Textos: II Mac 7, 1.20-23. 27-29
           Apoc 7,9-17
           Jn 1,24-25

Saludo

Excelentísimo y Reverendísimo Sr. Nuncio Apostólico Giambattista Diquatro.
Excelentísimos y Reverendísimos Sr. Obispo de Chitré y Sr. Obispo Auxiliar de Panamá.
Ilustrísimo Sr. Vicario General de la Diócesis de Chitré y Párroco de Las Tablas.
Honorable señor Alcalde de Las Tablas.
Muy dignas autoridades.
Devotos feligreses de Santa Librada de Las Tablas y demás parroquias presentes.

Introducción

Respondiendo al interés, al empeño, al tesón y al celo pastoral de su Obispo diocesano Mons. Fernando Torres, reflejo del interés y de la gran devoción a Santa Librada en la parroquia de su mismo nombre en Las Tablas, en toda la nación, en la diócesis y en Panamá, acabo de cumplir con la misión de entregar a su Obispo Monseñor Fernando Torres, a su Párroco Monseñor Eladio González y a todos Vdes. una reliquia auténtica que se extrajo de entre las que, desde el siglo XII, se conservan y veneran en la antigua Catedral de Sigüenza de mi Diócesis, hoy Sigüenza – Guadalajara.

 Todo sea para mayor gloria de Dios, cuyo amor y misericordia se reflejan en sus santos, para acrecentar el culto a Santa Librada y para que el Señor, por intercesión de la Santa, bendiga a todos Vdes., a la parroquia de Santa Librada, a la Diócesis de Chitré con sus pastores y a la Iglesia y pueblo de Panamá.

1. El martirio, prueba del amor a Dios hasta el extremo

 “Digna de elogio la madre, que, viendo morir a sus siete hijos en un solo día, lo soportó con entereza, porque tenía puesta su esperanza en el Señor”, dice la lectura del II Libro de los Macabeos, que acabamos de oír.

 “Dios os formó en mi seno – dice la madre a sus hijos – él os dará de nuevo el aliento y la vida “. Al mas pequeño de dice: “No tengas miedo al Verdugo... acepta la muerte, para que, por la misericordia de Dios, te vuelva yo a encontrar con ellos”.

 Dignos de elogio son también nuestros mártires cristianos y entre ellos Santa Librada, virgen y mártir, porque tuvieron puesta su confianza en Dios.
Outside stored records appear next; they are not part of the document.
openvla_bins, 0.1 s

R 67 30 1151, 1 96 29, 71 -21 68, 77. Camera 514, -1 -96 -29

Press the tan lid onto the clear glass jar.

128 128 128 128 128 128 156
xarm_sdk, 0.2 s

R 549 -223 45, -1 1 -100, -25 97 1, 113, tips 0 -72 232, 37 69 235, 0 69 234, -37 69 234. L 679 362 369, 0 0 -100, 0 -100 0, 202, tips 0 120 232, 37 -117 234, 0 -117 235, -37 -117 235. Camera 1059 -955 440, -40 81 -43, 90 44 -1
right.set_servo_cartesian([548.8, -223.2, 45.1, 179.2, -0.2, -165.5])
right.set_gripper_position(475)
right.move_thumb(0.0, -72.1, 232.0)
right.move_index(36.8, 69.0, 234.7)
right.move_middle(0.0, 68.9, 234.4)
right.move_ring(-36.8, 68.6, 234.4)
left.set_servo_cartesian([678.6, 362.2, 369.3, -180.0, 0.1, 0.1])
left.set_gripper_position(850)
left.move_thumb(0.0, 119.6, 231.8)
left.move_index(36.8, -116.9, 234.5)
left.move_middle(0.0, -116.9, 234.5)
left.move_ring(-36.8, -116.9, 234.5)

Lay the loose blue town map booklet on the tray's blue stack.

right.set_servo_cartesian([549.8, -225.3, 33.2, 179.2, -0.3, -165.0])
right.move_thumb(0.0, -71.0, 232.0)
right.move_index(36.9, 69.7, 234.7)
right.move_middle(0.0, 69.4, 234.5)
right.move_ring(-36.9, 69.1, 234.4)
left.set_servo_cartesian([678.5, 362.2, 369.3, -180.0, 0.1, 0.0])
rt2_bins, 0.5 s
Ni las amenazas de sus verdugos, ni los halagos de este mundo, ni la misma muerte pudieron quebrantar su confianza en Dios y su fortaleza ni apartarlos de su amor a Dios por encima de todo.

Creyeron firmemente en Dios, esperaron de su misericordia una vida con Dios para siempre y lo amaron hasta el extremo de entregar su vida por él.
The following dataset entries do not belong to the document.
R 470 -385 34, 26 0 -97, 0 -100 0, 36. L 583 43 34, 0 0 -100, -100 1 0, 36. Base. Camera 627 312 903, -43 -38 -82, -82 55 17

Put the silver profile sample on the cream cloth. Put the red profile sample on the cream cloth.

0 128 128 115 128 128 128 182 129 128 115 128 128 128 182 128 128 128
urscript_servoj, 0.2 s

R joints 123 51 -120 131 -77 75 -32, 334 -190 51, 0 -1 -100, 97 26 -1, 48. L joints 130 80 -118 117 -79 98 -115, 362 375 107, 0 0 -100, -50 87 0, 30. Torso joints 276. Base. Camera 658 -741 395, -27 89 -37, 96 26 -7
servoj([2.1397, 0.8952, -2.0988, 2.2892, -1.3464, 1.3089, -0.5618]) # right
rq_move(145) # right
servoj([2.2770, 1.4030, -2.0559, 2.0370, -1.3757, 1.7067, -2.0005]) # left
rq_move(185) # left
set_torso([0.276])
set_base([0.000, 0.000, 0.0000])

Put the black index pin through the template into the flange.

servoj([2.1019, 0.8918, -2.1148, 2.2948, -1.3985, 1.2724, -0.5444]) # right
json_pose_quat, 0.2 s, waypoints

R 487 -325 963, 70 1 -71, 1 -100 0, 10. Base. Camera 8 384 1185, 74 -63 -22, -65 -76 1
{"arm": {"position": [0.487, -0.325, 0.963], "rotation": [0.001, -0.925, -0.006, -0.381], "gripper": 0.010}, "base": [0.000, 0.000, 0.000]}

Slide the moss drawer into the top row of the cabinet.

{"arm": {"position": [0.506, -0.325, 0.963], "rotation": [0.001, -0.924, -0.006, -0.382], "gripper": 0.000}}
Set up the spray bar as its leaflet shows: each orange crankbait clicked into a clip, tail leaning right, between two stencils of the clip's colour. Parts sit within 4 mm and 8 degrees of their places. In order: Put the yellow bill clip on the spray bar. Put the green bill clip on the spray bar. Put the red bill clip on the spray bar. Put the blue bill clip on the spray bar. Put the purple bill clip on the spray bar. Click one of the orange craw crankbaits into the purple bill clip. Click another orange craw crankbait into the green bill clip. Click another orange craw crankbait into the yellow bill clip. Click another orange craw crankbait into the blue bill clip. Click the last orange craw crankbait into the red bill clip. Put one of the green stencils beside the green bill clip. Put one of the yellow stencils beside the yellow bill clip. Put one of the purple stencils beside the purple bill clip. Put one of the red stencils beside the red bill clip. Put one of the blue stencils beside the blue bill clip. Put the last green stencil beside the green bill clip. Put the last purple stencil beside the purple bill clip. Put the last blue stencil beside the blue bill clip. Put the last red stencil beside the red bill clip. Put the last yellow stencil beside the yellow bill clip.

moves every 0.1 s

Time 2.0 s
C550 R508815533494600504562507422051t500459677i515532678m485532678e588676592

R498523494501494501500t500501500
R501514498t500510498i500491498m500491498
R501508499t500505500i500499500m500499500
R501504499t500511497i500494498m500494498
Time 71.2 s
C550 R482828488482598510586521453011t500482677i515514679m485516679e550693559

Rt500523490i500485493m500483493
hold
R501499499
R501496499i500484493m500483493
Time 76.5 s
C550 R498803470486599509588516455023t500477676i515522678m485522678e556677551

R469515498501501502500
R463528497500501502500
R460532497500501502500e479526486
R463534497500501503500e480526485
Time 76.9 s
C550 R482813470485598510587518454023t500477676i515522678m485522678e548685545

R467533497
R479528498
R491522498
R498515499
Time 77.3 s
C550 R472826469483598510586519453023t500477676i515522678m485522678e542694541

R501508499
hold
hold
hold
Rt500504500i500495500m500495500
 2. El martirio, camino de Jesús y nuestro

Además, si ser cristianos es ser discípulo y testigo de Cristo, el mártir es discípulo y testigo en el más alto grado, hasta la muerte. Por eso los mártires son modelo y ejemplo para todos los cristianos, independientemente de que recibamos o no la gracia del martirio.
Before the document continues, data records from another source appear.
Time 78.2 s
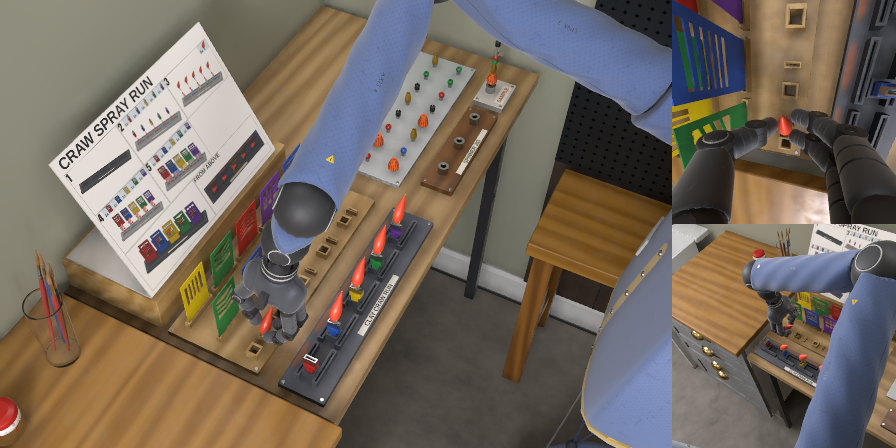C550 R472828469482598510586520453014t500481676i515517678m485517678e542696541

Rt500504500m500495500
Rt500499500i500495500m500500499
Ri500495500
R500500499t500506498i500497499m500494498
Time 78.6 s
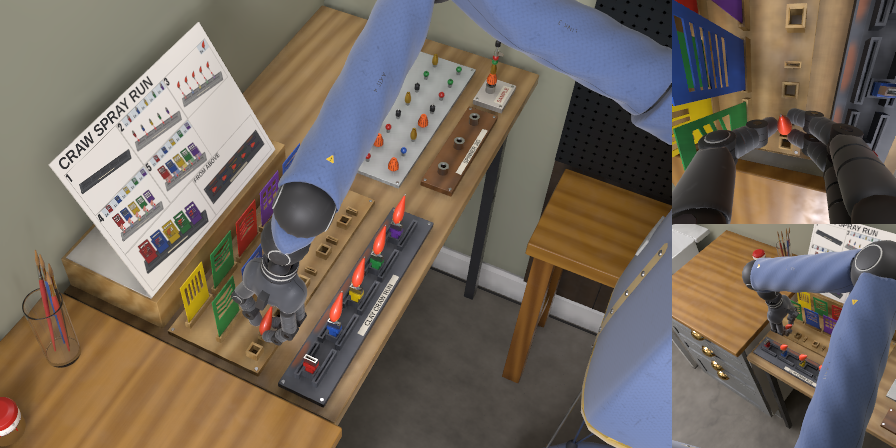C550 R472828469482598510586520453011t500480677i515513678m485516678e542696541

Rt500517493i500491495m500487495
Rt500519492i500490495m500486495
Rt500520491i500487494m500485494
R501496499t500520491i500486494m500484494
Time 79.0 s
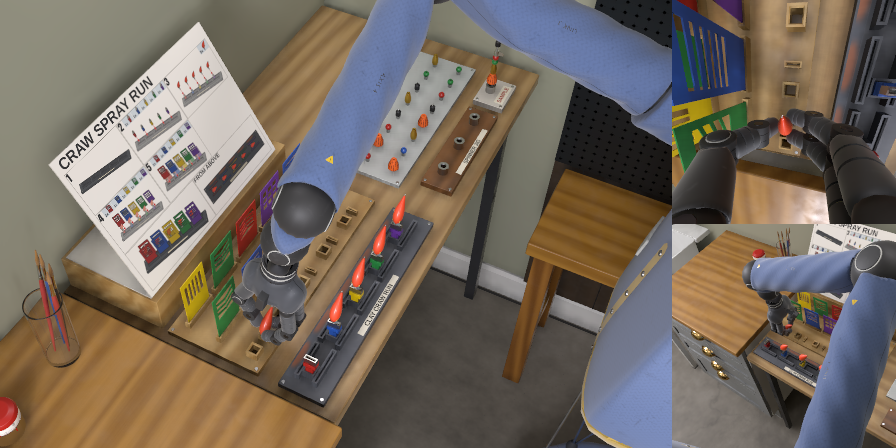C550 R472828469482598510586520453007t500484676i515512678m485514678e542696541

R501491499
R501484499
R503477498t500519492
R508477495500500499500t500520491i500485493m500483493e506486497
Jesús nos dice: “Si el grano de trigo no cae en la tierra y muere, no da fruto; pero si muere producirá mucho fruto”.

Jesús es el gano de trigo que se entrega hasta la muerte para resucitar a una nueva vida y así darnos su vida y su Espíritu. De este modo el Señor nos manifiesta cuál es su camino hacia la gloria del Padre y nos deja abierto el camino a sus discípulos.

3. El martirio, glorificación y alabanza de Cristo

A diferencia de otras personas que dan la vida por una causa o un valor terreno o temporal, el martirio cristiano constituye la manifestación suprema y más generosa de glorificación y de alabanza a Dios. Es la proclamación de que “la salvación viene de nuestro Dios, que está sentado en el trono, y del Cordero”. Los mártires son “los que vienen de la gran tribulación y han lavado y blanqueado sus túnicas en la sangre del Cordero” - acabamos de oír en la segunda lectura, tomada del libro del Apocalipsis.

Ellos proclaman con su martirio y nos invitan a proclamar que “la salvación viene de nuestro Dios, que está sentado en el trono, y del Cordero”.

Si hasta los ángeles responden: “Amén. La alabanza, la gloria, la sabiduría, la acción de gracias, el honor, el poder y la fuerza se deben para siempre a nuestro Dios”, ¿cómo callar nosotros y no cantar con los ángeles la gloria, el poder, la misericordia y el amor de Dios, que se manifiestan en el testimonio de sus mártires?

A este fin conducen el culto y la veneración de los santos y de las reliquias, a la glorificación de Dios en sus mártires y en sus santos y a imitarles dando gloria a Dios, en la acción de gracias y en el seguimiento de Jesús, hasta dar la vida por él.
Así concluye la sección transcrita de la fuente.